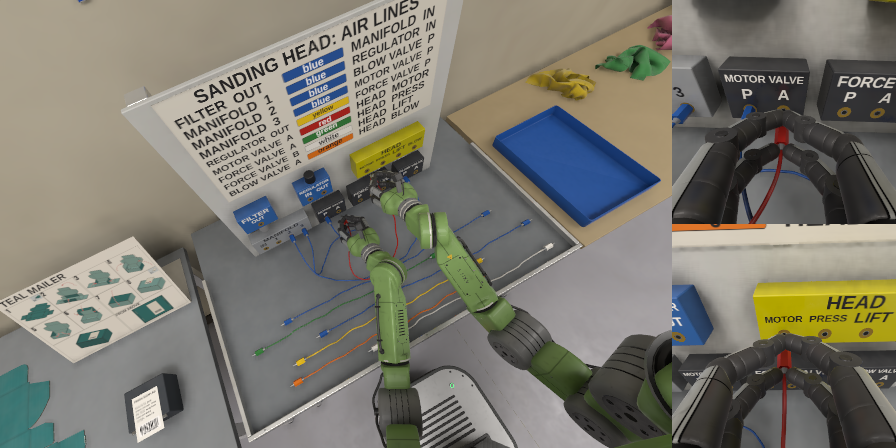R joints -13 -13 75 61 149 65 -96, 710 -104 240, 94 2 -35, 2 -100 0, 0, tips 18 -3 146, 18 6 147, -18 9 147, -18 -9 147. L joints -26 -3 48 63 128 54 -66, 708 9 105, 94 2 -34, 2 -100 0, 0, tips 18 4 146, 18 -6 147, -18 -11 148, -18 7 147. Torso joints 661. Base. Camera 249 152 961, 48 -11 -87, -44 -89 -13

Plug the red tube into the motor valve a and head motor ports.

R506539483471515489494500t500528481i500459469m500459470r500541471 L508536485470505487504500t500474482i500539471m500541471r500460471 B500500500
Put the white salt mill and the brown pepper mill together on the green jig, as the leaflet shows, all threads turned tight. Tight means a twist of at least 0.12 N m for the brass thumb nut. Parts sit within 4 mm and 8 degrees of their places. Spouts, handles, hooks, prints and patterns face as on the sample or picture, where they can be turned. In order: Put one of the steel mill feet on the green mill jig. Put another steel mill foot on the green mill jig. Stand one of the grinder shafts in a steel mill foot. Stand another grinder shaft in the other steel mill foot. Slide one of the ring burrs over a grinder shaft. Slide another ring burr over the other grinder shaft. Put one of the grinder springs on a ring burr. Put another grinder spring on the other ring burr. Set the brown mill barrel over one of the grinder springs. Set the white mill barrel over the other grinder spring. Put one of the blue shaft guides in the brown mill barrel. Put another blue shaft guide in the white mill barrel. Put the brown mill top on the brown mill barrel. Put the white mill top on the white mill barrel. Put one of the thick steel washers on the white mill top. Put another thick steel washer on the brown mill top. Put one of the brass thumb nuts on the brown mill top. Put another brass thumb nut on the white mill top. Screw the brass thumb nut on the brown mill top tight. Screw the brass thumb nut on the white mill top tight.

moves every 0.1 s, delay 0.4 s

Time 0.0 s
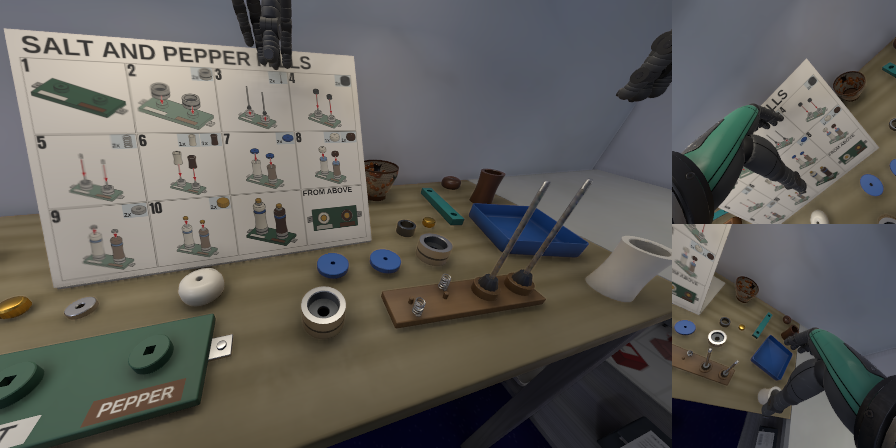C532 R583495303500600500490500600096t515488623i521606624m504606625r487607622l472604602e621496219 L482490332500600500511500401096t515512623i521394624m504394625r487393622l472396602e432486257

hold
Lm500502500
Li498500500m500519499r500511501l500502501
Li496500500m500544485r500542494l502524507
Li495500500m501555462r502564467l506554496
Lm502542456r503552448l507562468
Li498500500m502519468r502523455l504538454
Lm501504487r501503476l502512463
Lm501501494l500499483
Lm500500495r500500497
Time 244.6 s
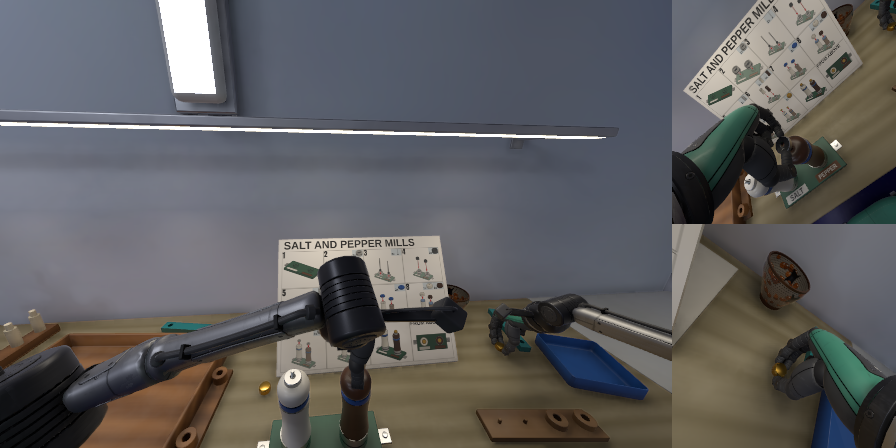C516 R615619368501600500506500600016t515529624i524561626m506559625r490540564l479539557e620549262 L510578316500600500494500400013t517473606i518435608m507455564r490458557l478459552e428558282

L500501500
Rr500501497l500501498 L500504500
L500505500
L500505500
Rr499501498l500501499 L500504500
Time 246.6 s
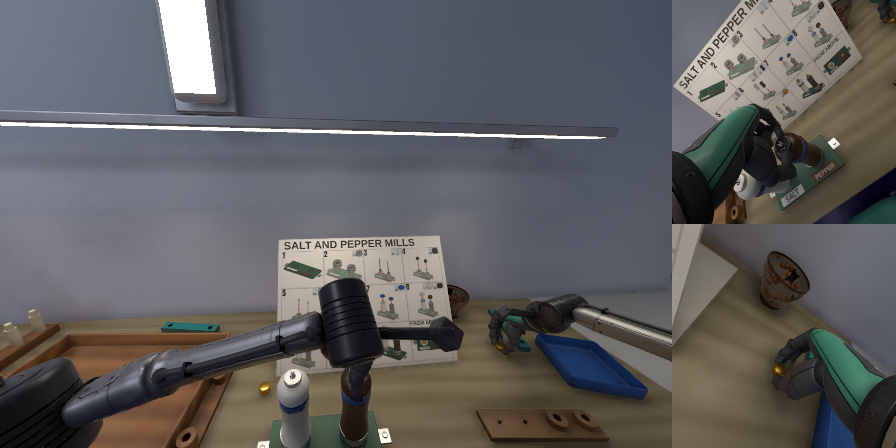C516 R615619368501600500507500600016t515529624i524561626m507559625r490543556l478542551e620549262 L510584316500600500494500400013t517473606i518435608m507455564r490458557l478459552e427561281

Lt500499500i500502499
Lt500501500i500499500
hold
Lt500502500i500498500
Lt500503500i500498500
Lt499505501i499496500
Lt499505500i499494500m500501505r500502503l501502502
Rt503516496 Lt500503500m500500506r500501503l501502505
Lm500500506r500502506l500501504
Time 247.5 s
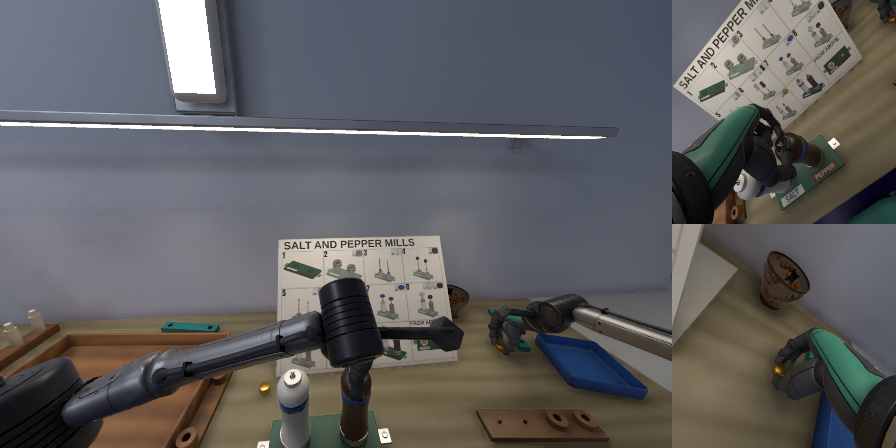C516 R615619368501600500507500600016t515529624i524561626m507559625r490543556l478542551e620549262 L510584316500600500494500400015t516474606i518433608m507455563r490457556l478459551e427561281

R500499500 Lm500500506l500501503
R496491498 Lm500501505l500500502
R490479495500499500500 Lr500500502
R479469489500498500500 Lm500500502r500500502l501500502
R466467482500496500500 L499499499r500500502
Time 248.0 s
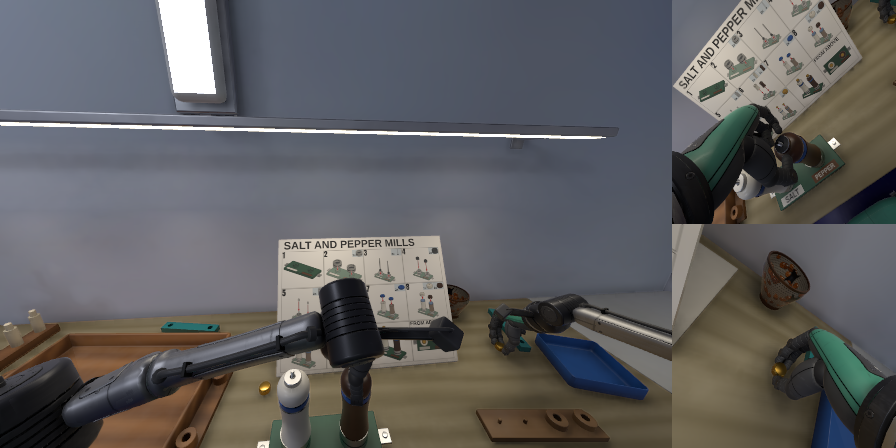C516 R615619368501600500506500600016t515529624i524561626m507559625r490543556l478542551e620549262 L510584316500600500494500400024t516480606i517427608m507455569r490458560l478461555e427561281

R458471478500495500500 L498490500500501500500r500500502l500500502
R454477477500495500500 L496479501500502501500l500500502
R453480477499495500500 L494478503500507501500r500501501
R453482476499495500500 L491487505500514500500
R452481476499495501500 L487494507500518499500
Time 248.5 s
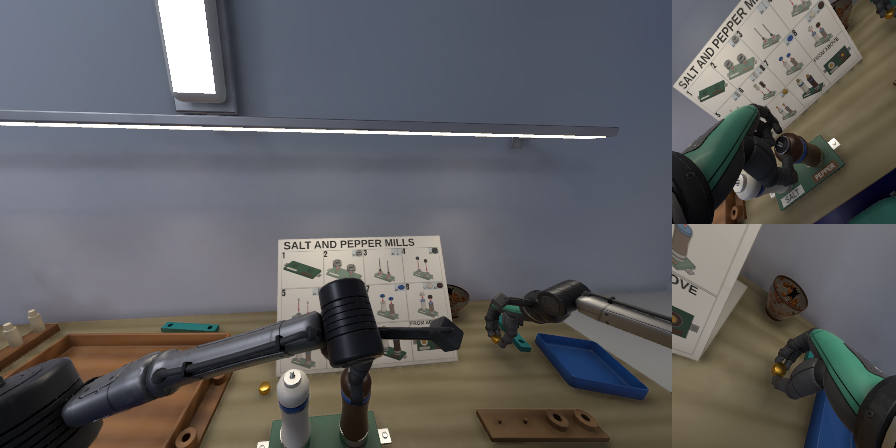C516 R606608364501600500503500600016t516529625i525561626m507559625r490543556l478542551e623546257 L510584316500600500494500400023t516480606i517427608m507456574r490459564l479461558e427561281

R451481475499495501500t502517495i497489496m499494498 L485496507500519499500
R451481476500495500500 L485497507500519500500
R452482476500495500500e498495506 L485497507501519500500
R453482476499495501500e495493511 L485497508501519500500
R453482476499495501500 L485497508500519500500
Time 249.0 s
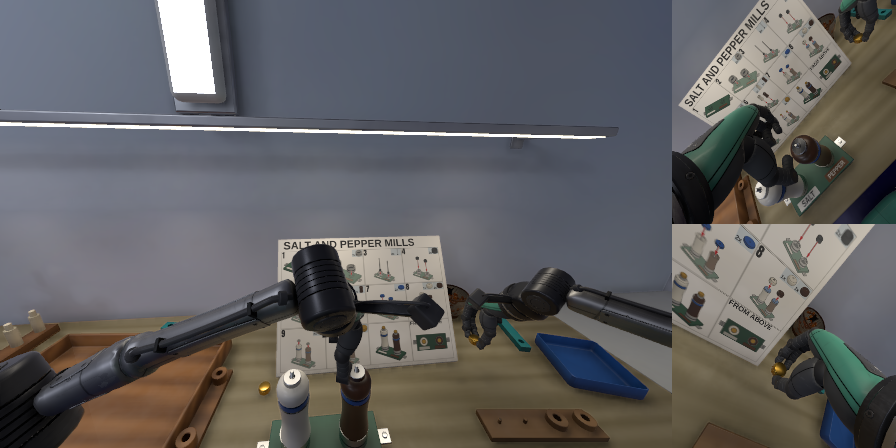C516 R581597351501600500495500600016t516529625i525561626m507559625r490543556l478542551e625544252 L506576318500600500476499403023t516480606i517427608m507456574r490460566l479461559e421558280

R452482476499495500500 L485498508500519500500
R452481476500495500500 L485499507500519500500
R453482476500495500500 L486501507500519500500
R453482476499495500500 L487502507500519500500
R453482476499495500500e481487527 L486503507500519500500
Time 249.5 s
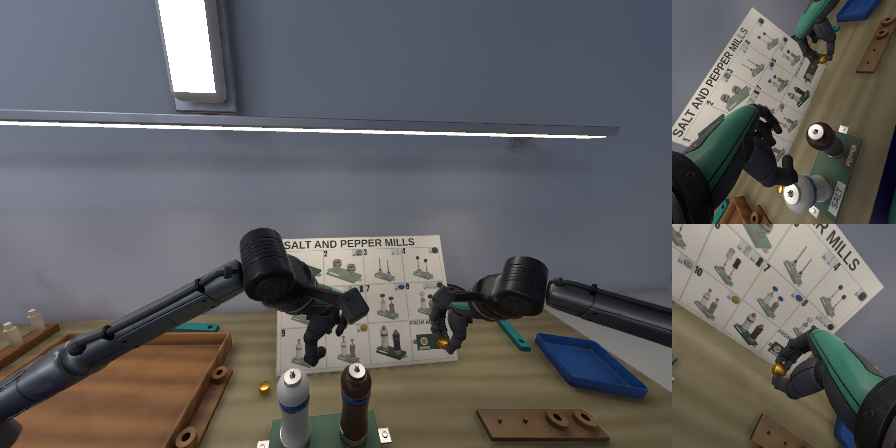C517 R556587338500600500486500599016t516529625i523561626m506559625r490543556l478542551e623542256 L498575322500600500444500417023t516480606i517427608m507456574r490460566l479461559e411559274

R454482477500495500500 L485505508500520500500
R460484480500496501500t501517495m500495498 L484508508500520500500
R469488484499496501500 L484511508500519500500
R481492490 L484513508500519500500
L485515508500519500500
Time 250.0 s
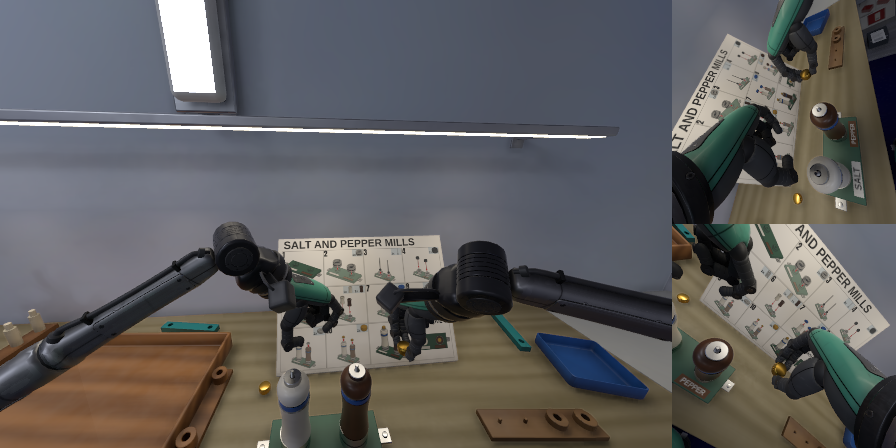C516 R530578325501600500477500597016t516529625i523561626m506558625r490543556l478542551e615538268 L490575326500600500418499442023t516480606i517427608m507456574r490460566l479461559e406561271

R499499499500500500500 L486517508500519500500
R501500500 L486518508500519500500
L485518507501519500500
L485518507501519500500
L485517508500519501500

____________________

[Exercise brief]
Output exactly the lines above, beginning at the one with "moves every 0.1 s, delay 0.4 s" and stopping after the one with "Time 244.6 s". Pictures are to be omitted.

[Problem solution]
moves every 0.1 s, delay 0.4 s

Time 0.0 s
C532 R583495303500600500490500600096t515488623i521606624m504606625r487607622l472604602e621496219 L482490332500600500511500401096t515512623i521394624m504394625r487393622l472396602e432486257

hold
Lm500502500
Li498500500m500519499r500511501l500502501
Li496500500m500544485r500542494l502524507
Li495500500m501555462r502564467l506554496
Lm502542456r503552448l507562468
Li498500500m502519468r502523455l504538454
Lm501504487r501503476l502512463
Lm501501494l500499483
Lm500500495r500500497
Time 244.6 s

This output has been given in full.